The IBM Card-Programmed Electronic Calculator or CPC was announced by IBM in May 1949. Later that year an improved machine, the CPC-II, was also announced.

IBM's electronic (vacuum tube) calculators can perform multiple calculations, including division.

The card-programmed calculators uses fields on punched cards not to specify the actual operations to be performed on data, but which "microprogram" hard-coded onto the plugboard of the IBM 604 or 605 calculator machine; a set of cards produced different results when used with different plugboards. The units can be configured to retain up to 10 instructions in memory and perform them in a loop.

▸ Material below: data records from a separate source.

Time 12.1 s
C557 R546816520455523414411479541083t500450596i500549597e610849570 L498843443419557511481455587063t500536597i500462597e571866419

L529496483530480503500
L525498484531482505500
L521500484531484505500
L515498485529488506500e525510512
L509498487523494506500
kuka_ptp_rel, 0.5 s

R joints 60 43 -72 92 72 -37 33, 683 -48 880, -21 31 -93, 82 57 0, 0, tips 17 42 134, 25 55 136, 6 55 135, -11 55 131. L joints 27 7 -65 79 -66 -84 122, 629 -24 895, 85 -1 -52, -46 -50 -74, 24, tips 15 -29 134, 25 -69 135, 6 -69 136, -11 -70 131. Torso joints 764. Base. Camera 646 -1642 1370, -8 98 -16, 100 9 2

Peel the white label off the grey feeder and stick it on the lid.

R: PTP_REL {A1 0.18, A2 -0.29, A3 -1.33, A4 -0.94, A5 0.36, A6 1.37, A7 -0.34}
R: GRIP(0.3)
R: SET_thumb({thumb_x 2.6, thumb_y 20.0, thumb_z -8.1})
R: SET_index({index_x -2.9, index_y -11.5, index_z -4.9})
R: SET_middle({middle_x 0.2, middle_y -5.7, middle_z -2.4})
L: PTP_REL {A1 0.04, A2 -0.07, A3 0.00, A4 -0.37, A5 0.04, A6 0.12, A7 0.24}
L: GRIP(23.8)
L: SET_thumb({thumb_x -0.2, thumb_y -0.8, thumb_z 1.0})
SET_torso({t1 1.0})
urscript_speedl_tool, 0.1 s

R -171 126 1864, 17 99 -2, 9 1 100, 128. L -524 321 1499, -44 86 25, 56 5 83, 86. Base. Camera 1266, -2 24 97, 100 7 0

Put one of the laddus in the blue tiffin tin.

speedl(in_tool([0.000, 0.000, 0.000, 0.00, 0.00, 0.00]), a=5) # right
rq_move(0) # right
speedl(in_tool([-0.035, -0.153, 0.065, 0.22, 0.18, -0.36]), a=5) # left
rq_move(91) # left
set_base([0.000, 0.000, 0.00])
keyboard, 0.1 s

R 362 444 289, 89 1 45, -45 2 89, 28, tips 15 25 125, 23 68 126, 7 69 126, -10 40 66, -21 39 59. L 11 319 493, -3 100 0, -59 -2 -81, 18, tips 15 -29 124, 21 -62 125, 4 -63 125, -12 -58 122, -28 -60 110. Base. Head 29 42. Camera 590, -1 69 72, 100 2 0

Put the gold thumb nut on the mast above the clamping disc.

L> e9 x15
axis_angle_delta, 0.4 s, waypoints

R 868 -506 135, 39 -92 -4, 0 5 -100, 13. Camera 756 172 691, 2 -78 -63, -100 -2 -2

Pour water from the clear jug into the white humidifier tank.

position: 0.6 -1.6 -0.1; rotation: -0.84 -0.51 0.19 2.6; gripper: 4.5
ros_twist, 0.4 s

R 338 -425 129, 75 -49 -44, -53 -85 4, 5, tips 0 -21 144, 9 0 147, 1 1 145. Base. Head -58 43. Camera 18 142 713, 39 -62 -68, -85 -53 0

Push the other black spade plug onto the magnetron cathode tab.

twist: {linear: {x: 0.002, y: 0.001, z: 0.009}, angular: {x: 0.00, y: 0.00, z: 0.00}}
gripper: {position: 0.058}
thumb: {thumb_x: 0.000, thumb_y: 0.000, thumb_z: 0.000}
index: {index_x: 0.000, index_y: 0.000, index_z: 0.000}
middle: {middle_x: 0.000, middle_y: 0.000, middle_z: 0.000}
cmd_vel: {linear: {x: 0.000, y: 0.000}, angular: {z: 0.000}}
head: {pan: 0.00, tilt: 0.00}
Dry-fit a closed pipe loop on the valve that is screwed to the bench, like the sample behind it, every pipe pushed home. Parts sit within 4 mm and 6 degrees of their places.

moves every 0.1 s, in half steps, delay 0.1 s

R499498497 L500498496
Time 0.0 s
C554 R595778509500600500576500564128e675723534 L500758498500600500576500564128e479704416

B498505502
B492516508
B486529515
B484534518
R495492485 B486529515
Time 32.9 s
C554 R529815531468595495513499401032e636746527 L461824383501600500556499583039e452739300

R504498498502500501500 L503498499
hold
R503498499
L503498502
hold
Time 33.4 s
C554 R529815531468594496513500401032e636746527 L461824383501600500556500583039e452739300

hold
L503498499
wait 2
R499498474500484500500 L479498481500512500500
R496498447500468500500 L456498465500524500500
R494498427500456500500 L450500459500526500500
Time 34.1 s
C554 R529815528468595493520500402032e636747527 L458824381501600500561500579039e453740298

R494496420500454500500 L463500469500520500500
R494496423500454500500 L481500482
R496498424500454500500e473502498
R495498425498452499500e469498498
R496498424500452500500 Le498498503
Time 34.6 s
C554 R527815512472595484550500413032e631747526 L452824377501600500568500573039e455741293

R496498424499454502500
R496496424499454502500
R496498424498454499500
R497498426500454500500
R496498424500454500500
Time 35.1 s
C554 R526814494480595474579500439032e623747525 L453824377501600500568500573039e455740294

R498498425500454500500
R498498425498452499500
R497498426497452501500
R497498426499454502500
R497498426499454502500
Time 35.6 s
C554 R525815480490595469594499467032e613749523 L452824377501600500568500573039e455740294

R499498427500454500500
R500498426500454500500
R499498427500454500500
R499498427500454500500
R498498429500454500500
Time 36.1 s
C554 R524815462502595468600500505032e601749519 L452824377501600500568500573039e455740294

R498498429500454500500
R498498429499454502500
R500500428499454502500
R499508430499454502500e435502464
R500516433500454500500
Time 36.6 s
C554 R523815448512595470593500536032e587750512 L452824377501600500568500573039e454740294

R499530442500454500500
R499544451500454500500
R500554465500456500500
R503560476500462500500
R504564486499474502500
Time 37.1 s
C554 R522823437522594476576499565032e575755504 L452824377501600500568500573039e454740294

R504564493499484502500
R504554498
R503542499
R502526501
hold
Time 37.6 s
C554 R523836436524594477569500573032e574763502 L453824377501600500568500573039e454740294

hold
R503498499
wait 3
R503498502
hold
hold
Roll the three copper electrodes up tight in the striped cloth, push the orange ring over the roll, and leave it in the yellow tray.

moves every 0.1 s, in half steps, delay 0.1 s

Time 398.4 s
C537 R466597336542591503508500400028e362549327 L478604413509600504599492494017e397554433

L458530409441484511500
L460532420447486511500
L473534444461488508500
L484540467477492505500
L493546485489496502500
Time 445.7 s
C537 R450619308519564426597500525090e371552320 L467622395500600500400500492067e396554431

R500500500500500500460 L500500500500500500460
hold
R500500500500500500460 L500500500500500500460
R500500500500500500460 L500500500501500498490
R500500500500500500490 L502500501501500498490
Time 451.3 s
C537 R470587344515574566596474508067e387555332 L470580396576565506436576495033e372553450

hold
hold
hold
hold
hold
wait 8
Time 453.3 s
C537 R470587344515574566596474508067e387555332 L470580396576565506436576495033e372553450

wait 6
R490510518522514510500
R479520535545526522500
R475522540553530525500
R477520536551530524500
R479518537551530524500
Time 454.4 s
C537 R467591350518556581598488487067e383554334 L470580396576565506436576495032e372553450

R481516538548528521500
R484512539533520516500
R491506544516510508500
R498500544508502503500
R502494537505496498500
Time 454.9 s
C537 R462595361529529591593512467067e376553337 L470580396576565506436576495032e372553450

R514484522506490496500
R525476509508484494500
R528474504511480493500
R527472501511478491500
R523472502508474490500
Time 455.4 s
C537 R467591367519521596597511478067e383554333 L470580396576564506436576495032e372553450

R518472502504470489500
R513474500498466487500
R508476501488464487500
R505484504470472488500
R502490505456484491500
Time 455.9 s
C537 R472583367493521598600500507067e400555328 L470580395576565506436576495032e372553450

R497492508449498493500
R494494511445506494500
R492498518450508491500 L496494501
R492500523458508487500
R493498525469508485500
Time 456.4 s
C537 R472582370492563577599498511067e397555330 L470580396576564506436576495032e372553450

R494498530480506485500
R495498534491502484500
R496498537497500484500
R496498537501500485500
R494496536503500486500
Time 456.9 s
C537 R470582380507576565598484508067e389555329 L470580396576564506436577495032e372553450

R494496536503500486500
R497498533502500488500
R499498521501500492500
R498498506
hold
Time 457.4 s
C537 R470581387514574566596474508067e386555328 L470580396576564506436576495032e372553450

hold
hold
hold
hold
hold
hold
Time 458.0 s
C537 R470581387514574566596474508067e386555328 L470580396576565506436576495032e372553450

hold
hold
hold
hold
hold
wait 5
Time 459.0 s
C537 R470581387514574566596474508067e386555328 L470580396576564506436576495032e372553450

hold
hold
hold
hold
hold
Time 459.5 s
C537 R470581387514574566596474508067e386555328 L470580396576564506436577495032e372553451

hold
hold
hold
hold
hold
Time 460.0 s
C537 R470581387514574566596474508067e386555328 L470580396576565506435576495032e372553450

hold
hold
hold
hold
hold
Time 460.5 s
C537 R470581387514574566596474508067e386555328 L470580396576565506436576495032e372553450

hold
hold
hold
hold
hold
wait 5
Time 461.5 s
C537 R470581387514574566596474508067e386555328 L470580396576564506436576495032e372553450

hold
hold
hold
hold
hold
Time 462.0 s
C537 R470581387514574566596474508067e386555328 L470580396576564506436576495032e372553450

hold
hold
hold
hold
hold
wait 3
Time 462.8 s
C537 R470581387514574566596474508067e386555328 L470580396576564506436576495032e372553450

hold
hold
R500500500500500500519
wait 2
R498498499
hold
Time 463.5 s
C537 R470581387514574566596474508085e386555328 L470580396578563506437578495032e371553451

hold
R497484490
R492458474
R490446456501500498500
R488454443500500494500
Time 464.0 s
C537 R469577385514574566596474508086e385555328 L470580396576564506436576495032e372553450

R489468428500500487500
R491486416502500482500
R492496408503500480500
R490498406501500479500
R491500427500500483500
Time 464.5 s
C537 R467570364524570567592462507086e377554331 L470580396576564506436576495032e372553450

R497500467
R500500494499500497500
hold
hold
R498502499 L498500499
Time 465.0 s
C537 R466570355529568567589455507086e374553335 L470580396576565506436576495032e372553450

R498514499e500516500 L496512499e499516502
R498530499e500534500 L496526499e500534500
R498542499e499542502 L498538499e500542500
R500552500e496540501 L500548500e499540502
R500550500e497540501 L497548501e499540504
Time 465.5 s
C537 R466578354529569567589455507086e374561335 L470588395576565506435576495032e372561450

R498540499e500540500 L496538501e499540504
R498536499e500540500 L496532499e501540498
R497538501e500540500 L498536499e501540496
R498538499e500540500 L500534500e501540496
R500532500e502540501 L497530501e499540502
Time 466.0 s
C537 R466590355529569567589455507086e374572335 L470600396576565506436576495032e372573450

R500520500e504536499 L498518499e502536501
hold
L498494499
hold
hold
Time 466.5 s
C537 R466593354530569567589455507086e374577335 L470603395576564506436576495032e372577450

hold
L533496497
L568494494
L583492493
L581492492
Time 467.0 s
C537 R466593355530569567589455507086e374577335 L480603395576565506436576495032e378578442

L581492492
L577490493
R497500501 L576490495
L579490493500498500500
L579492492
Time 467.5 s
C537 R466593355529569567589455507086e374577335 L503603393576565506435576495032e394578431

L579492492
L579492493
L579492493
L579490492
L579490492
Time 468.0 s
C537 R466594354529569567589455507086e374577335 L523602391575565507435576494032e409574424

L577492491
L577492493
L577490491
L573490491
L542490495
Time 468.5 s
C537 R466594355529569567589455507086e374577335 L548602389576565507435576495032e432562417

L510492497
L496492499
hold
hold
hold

The original CPC Calculator has the following units interconnected by cables:
- Electronic Calculating Punch
  - IBM 604 with reader/punch unit IBM 521
- Accounting Machine
  - IBM 402 or
  - IBM 417

The CPC-II Calculator has the following units interconnected by cables:
- Electronic Calculating Punch
  - IBM 605 with punch unit IBM 527
- Accounting Machine
  - IBM 407 or
  - IBM 412 or
  - IBM 418
- Optional Auxiliary Storage Units (up to 3)
  - IBM 941, each could store 16 decimal numbers with ten digits plus sign.

From the IBM Archives:
The IBM Card-Programmed Electronic Calculator was announced in May 1949 as a versatile general purpose computer designed to perform any predetermined sequence of arithmetical operations coded on standard 80-column punched cards. It was also capable of selecting and following one of several sequences of instructions as a result of operations already performed, and it could store instructions for self-programmed operation. The Calculator consisted of a Type 605 Electronic Calculating Punch and a Type 412 or 418 Accounting Machine. A Type 941 Auxiliary Storage Unit was available as an optional feature. All units composing the Calculator were interconnected by flexible cables. If desired, the Type 412 or 418, with or without the Type 941, could be operated independently of the other machines. The Type 605 could be used as a Calculating Punch and the punch unit (Type 527) could be operated as an independent gang punch.

Customer deliveries of the CPC began in late 1949, at which time more than 20 had been ordered by government agencies and laboratories and aircraft manufacturers. Nearly 700 CPC systems were delivered during the first-half of the 1950s.